Jacob’s story: Finding peace as a man
22 October 2015
An entry in the 2015 Rivers Award
for Writing on Peace & Harmony
AS the sun rose over the dried El Niño suburbs of the city, Jacob woke up, tired and still depressed from yesterday’s thoughts.
As he yawned and stretched he felt that he just couldn’t care less, “Same old things, different days” he murmured.
His siblings were running around circles, irritating him.
“James, Isaac! Go wash; go to school”.
It was like watching a re-run of his own life; each day a replay of a soap opera where the characters never changed.
“I wish I had a new computer and some great software,” Jacob said as he sat down at the table and ate a sandwich.
He was an imaginative and forward thinking guy with an eye for multimedia but he totally lacked the funds to pull it off.
Time was running away with him and his anger grew as he failed to pick himself up and do the things he desired. He would shift the blame to others, his friends and family.
Sometimes it was really hard; he would contemplate suicide. “What’s wrong with you? You can’t save enough money to buy new things, can’t do anything right.”
With all the anger and rage and a heavy heart, Jacob could still flash a bright smile and be a fun loving fellow - the two sides of himself well known to him if to nobody else.
His parents told him not to waste his time contemplating, but that’s all they would say.
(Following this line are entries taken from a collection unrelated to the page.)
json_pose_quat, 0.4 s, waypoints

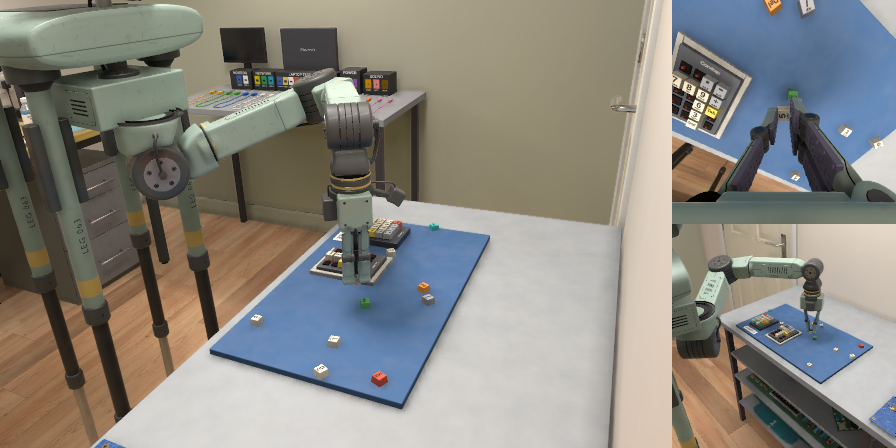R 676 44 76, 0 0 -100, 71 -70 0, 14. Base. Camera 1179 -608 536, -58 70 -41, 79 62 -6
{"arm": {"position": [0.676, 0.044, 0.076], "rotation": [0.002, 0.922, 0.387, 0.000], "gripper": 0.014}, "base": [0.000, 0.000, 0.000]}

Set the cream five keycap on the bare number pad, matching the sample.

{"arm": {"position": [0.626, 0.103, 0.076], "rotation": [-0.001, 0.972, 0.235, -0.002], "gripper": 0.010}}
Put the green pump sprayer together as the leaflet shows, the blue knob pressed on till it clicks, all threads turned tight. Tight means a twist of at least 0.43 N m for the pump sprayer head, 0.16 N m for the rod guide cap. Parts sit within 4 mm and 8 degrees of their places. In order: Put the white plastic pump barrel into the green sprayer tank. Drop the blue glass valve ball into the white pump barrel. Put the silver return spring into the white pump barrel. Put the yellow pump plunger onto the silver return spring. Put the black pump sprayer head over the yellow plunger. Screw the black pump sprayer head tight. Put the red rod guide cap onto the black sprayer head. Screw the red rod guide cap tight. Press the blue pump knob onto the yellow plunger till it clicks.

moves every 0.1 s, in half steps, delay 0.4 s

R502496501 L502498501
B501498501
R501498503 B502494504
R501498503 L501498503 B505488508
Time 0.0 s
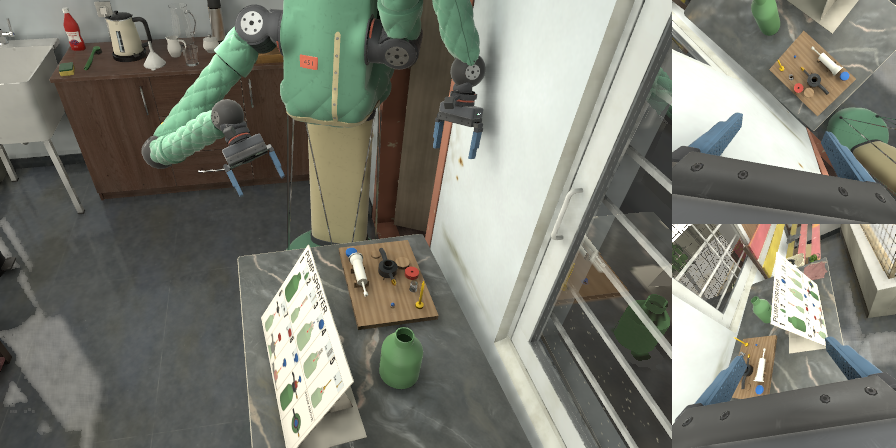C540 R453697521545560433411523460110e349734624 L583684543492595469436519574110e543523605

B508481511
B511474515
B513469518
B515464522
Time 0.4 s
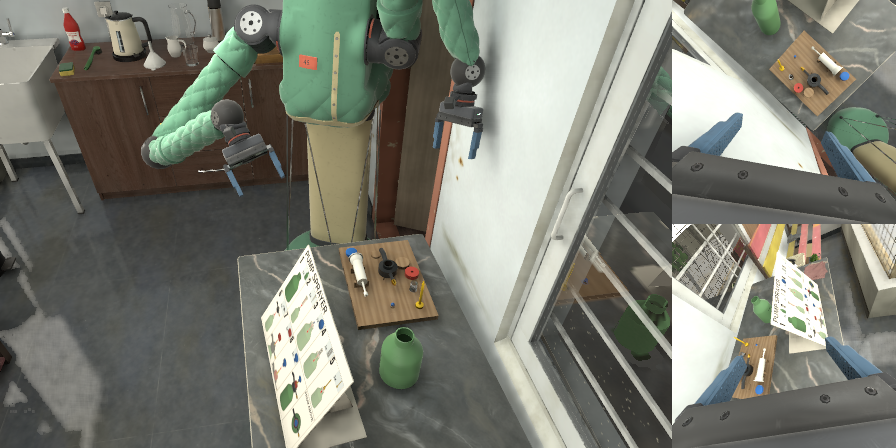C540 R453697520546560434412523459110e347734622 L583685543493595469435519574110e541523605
It was like they didn’t know the real Jacob, the smart ideas man who could conjure up interesting concepts capable of lifting the bar.
Jacob felt intimidated every time they gave him a small chore to do and correcting him step by step.
“Jacob can you put these papers in order and wash the plates,” his mum called.
“Put them in order like this,” she would shout.
“I’m not a small boy. I can do it. It’s not rocket science,” he’d respond.
His mother never saw the rage about to erupt the angry magma inside him, boiling, ready to blast out and burn.
Heavy breathing, nostrils flaring, fists clenching, eyes bloodshot, the rage taking over.
But that it was short-lived. He knew his mother did not mean to anger him. She wanted her son to be a great man, someone she could be proud of.
“Jacob, I’m sorry for doing this to you unintentionally. I know it’s a habit of mine.”
He could not hold back his tears; they came trickling down his beard; a grown man seeing some sympathy from his beloved mum.
Time was a healer and things did become great for Jacob. He did finally gain the respect of his parents and would greet each day with a welcoming smile and a sense of pride in his fruitful life.